Мы решили, что нам не следует торопиться, но у нас это не получилось.
Мы отправились в номер Яна, находившийся чуть дальше по коридору от моего, и не спали всю ночь. Я провела большую часть вечера, пытаясь объяснить Яну, почему он никак не может быть увлечен мною, а он провел столько же времени, доказывая мне, что я не права. Очень убедительно.
Утром, во время завтрака, мы все встретились на шведском столе. Китти, мои родители, Ян и я. И мы нашли свободный столик, за которым все разместились. Никто из нас не казался слишком бодрым, но Китти выглядела хуже всех нас.
– Думаю, нам нужно будет показать тебя доктору, – сказала мама, потрогав рукой лоб Кит. – Ты похожа на восковую фигуру из музея мадам Тюссо.
Китти отбросила ее руку:
– Я в порядке.
– Неправда, – объявила моя мама. – Ты бледна и покрыта потом. – Потом внимательно посмотрела на нее. – Я совершено уверена, что в Бельгии тоже есть врачи.
– Мне не нужен врач.
Мама обратилась ко мне за помощью:
– Урезонь ее.
– Ты выглядишь – как бы это сказать помягче? – сама не своя. Почему бы тебе просто не…
Но Китти перебила меня:
– Я в порядке! Я в порядке! Мне не нужен врач.
Но я упорно продолжала:
– …повидаться с каким-нибудь врачом? На всякий случай?
А папа добавил:
– Нам предстоит так долго лететь домой, и последнее, что тебе нужно…
И тут вмешалась мама:
– Это может быть эбола, это может быть острый приступ аппендицита, это может быть кишечная палочка…
Мы говорили все разом, перебивая друг друга, и являли собой самую нелепую группу иностранцев в этом уютном кафе нашего отеля, пока, наконец, Китти, возможно, желая положить конец этому безумию, не закричала:
– Я не больна! Я просто беременна!
Мы все притихли.
– Я сделала тест сегодня утром. На самом деле, целых три теста.
– Кто он? – после долгой паузы произнесла я сценическим шепотом. – Толстяк Бенджамен? Или Усы?
– Лично я за Толстяка Бенджамена, – сказа мама совершенно спокойно.
– Я тоже, – поддержал ее папа, поднимая руку.
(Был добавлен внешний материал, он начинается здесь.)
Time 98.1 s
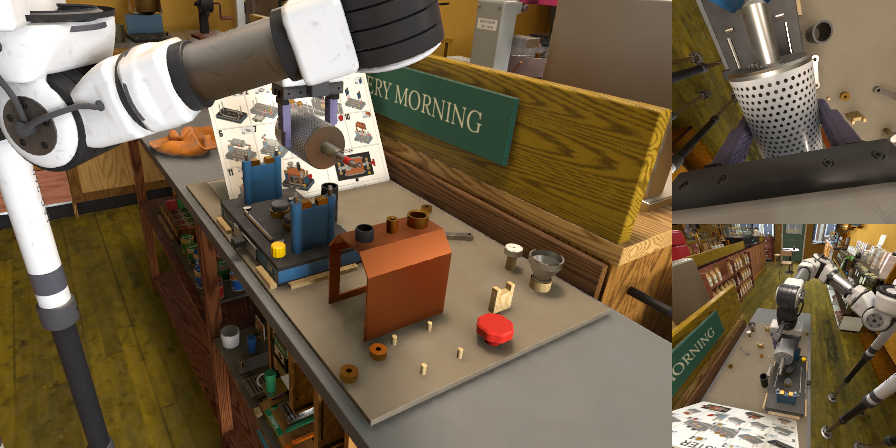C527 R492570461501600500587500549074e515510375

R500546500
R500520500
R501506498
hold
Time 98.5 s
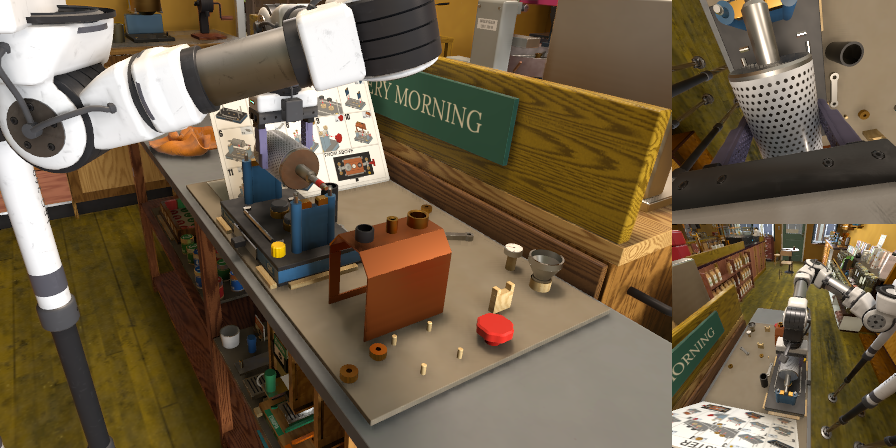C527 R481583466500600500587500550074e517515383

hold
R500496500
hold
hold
И мы с Яном тоже подняли руки.
– Единогласно! – объявила я.
Китти посмотрела на нас так, словно мы были ее наихудшими врагами.
Потом сказала:
– Бенджамен, о’кей? А сейчас меня стошнит.
Вот такова наша история. За десять лет, прошедших после катастрофы, у нас в жизни, как это обычно бывает, произошли разные изменения.
Мои родители снова сошлись. Мой папа не был человеком, способным затаить обиду или долго злиться. Как он однажды объяснил мне, отвечая на мой вопрос:
– Твоя мама никогда не была идеальной. И все равно я всегда любил ее.
Я не знаю, что стала бы делать, окажись я на его месте. Но думаю, что его устраивало вернуться в семью и уладить эту ситуацию. Оставить жену было не в его характере. Он был человеком, который придерживался принципа «в горе и в радости».